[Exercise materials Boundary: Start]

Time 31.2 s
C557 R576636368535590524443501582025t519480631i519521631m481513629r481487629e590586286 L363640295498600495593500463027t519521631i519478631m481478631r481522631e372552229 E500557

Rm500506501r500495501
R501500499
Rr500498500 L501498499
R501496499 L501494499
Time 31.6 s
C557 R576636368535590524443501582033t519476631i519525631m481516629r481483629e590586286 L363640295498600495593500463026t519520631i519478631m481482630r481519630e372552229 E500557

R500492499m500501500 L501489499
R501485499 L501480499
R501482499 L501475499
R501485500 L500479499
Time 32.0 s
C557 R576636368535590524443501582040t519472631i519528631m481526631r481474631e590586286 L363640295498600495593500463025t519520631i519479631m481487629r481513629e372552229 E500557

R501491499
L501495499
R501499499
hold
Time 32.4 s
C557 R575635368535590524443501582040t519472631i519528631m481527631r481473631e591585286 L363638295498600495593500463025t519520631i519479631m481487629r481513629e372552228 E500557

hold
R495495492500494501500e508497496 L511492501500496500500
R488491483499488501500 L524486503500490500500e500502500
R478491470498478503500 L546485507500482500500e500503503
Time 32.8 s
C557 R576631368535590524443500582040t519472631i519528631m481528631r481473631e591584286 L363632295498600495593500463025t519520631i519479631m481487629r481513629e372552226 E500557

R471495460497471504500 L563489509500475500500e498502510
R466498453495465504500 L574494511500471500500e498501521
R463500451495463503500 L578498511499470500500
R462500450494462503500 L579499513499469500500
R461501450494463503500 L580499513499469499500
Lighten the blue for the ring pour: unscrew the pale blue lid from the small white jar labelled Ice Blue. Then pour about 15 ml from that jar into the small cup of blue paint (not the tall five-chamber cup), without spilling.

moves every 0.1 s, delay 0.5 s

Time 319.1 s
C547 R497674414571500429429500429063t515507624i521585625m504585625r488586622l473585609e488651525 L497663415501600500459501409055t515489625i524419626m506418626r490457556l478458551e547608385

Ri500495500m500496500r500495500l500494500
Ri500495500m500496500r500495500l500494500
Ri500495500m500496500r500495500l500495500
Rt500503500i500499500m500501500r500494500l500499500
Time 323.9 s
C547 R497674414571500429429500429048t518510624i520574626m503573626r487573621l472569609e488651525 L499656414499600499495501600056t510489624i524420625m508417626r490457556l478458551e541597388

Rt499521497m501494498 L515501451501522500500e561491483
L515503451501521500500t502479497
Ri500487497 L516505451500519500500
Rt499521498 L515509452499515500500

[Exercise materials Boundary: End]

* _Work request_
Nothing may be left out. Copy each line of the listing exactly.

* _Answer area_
Time 31.2 s
C557 R576636368535590524443501582025t519480631i519521631m481513629r481487629e590586286 L363640295498600495593500463027t519521631i519478631m481478631r481522631e372552229 E500557

Rm500506501r500495501
R501500499
Rr500498500 L501498499
R501496499 L501494499
Time 31.6 s
C557 R576636368535590524443501582033t519476631i519525631m481516629r481483629e590586286 L363640295498600495593500463026t519520631i519478631m481482630r481519630e372552229 E500557

R500492499m500501500 L501489499
R501485499 L501480499
R501482499 L501475499
R501485500 L500479499
Time 32.0 s
C557 R576636368535590524443501582040t519472631i519528631m481526631r481474631e590586286 L363640295498600495593500463025t519520631i519479631m481487629r481513629e372552229 E500557

R501491499
L501495499
R501499499
hold
Time 32.4 s
C557 R575635368535590524443501582040t519472631i519528631m481527631r481473631e591585286 L363638295498600495593500463025t519520631i519479631m481487629r481513629e372552228 E500557

hold
R495495492500494501500e508497496 L511492501500496500500
R488491483499488501500 L524486503500490500500e500502500
R478491470498478503500 L546485507500482500500e500503503
Time 32.8 s
C557 R576631368535590524443500582040t519472631i519528631m481528631r481473631e591584286 L363632295498600495593500463025t519520631i519479631m481487629r481513629e372552226 E500557

R471495460497471504500 L563489509500475500500e498502510
R466498453495465504500 L574494511500471500500e498501521
R463500451495463503500 L578498511499470500500
R462500450494462503500 L579499513499469500500
R461501450494463503500 L580499513499469499500
Lighten the blue for the ring pour: unscrew the pale blue lid from the small white jar labelled Ice Blue. Then pour about 15 ml from that jar into the small cup of blue paint (not the tall five-chamber cup), without spilling.

moves every 0.1 s, delay 0.5 s

Time 319.1 s
C547 R497674414571500429429500429063t515507624i521585625m504585625r488586622l473585609e488651525 L497663415501600500459501409055t515489625i524419626m506418626r490457556l478458551e547608385

Ri500495500m500496500r500495500l500494500
Ri500495500m500496500r500495500l500494500
Ri500495500m500496500r500495500l500495500
Rt500503500i500499500m500501500r500494500l500499500
Time 323.9 s
C547 R497674414571500429429500429048t518510624i520574626m503573626r487573621l472569609e488651525 L499656414499600499495501600056t510489624i524420625m508417626r490457556l478458551e541597388

Rt499521497m501494498 L515501451501522500500e561491483
L515503451501521500500t502479497
Ri500487497 L516505451500519500500
Rt499521498 L515509452499515500500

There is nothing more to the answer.